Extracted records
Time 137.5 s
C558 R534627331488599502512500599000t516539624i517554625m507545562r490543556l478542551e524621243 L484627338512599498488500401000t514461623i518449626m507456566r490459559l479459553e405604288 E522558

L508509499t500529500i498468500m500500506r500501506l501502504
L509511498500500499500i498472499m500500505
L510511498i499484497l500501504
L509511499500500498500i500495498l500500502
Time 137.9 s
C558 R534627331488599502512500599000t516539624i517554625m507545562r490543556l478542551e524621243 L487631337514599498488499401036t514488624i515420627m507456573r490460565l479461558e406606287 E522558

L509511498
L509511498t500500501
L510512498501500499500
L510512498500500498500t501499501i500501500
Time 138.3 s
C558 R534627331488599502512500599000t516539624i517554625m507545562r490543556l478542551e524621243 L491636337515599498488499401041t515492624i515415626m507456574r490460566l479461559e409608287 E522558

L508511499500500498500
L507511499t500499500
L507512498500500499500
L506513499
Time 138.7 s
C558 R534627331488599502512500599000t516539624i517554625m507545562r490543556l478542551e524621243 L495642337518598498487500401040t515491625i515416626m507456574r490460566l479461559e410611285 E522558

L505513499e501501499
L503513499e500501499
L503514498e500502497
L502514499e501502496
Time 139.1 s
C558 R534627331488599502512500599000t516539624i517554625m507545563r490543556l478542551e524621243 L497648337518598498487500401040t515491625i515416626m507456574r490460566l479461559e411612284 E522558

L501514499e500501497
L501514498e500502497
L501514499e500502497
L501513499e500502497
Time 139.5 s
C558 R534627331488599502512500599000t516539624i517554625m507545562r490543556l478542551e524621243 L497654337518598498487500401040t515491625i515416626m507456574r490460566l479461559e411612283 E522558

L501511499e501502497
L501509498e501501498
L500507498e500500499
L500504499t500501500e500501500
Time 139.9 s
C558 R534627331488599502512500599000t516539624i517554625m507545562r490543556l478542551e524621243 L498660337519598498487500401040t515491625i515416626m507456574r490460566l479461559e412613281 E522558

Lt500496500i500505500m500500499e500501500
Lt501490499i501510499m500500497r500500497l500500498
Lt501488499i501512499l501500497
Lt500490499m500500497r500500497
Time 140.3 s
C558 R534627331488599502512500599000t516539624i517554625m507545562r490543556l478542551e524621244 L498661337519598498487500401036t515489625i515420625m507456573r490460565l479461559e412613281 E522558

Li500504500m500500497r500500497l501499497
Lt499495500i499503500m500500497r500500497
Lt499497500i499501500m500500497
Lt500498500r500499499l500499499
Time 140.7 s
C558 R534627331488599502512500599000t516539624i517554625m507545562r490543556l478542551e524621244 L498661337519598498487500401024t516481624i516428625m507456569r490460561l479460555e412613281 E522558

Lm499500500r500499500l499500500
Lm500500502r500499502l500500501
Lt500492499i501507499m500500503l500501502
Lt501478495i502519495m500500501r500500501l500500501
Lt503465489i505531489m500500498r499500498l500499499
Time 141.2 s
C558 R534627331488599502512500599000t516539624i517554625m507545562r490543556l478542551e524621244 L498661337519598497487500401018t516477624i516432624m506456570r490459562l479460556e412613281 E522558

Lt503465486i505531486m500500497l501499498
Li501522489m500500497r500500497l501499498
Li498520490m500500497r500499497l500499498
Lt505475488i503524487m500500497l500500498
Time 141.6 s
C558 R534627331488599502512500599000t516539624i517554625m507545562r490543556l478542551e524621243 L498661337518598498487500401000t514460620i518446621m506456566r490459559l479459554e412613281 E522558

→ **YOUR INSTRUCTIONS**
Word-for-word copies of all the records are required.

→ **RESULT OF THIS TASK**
Time 137.5 s
C558 R534627331488599502512500599000t516539624i517554625m507545562r490543556l478542551e524621243 L484627338512599498488500401000t514461623i518449626m507456566r490459559l479459553e405604288 E522558

L508509499t500529500i498468500m500500506r500501506l501502504
L509511498500500499500i498472499m500500505
L510511498i499484497l500501504
L509511499500500498500i500495498l500500502
Time 137.9 s
C558 R534627331488599502512500599000t516539624i517554625m507545562r490543556l478542551e524621243 L487631337514599498488499401036t514488624i515420627m507456573r490460565l479461558e406606287 E522558

L509511498
L509511498t500500501
L510512498501500499500
L510512498500500498500t501499501i500501500
Time 138.3 s
C558 R534627331488599502512500599000t516539624i517554625m507545562r490543556l478542551e524621243 L491636337515599498488499401041t515492624i515415626m507456574r490460566l479461559e409608287 E522558

L508511499500500498500
L507511499t500499500
L507512498500500499500
L506513499
Time 138.7 s
C558 R534627331488599502512500599000t516539624i517554625m507545562r490543556l478542551e524621243 L495642337518598498487500401040t515491625i515416626m507456574r490460566l479461559e410611285 E522558

L505513499e501501499
L503513499e500501499
L503514498e500502497
L502514499e501502496
Time 139.1 s
C558 R534627331488599502512500599000t516539624i517554625m507545563r490543556l478542551e524621243 L497648337518598498487500401040t515491625i515416626m507456574r490460566l479461559e411612284 E522558

L501514499e500501497
L501514498e500502497
L501514499e500502497
L501513499e500502497
Time 139.5 s
C558 R534627331488599502512500599000t516539624i517554625m507545562r490543556l478542551e524621243 L497654337518598498487500401040t515491625i515416626m507456574r490460566l479461559e411612283 E522558

L501511499e501502497
L501509498e501501498
L500507498e500500499
L500504499t500501500e500501500
Time 139.9 s
C558 R534627331488599502512500599000t516539624i517554625m507545562r490543556l478542551e524621243 L498660337519598498487500401040t515491625i515416626m507456574r490460566l479461559e412613281 E522558

Lt500496500i500505500m500500499e500501500
Lt501490499i501510499m500500497r500500497l500500498
Lt501488499i501512499l501500497
Lt500490499m500500497r500500497
Time 140.3 s
C558 R534627331488599502512500599000t516539624i517554625m507545562r490543556l478542551e524621244 L498661337519598498487500401036t515489625i515420625m507456573r490460565l479461559e412613281 E522558

Li500504500m500500497r500500497l501499497
Lt499495500i499503500m500500497r500500497
Lt499497500i499501500m500500497
Lt500498500r500499499l500499499
Time 140.7 s
C558 R534627331488599502512500599000t516539624i517554625m507545562r490543556l478542551e524621244 L498661337519598498487500401024t516481624i516428625m507456569r490460561l479460555e412613281 E522558

Lm499500500r500499500l499500500
Lm500500502r500499502l500500501
Lt500492499i501507499m500500503l500501502
Lt501478495i502519495m500500501r500500501l500500501
Lt503465489i505531489m500500498r499500498l500499499
Time 141.2 s
C558 R534627331488599502512500599000t516539624i517554625m507545562r490543556l478542551e524621244 L498661337519598497487500401018t516477624i516432624m506456570r490459562l479460556e412613281 E522558

Lt503465486i505531486m500500497l501499498
Li501522489m500500497r500500497l501499498
Li498520490m500500497r500499497l500499498
Lt505475488i503524487m500500497l500500498
Time 141.6 s
C558 R534627331488599502512500599000t516539624i517554625m507545562r490543556l478542551e524621243 L498661337518598498487500401000t514460620i518446621m506456566r490459559l479459554e412613281 E522558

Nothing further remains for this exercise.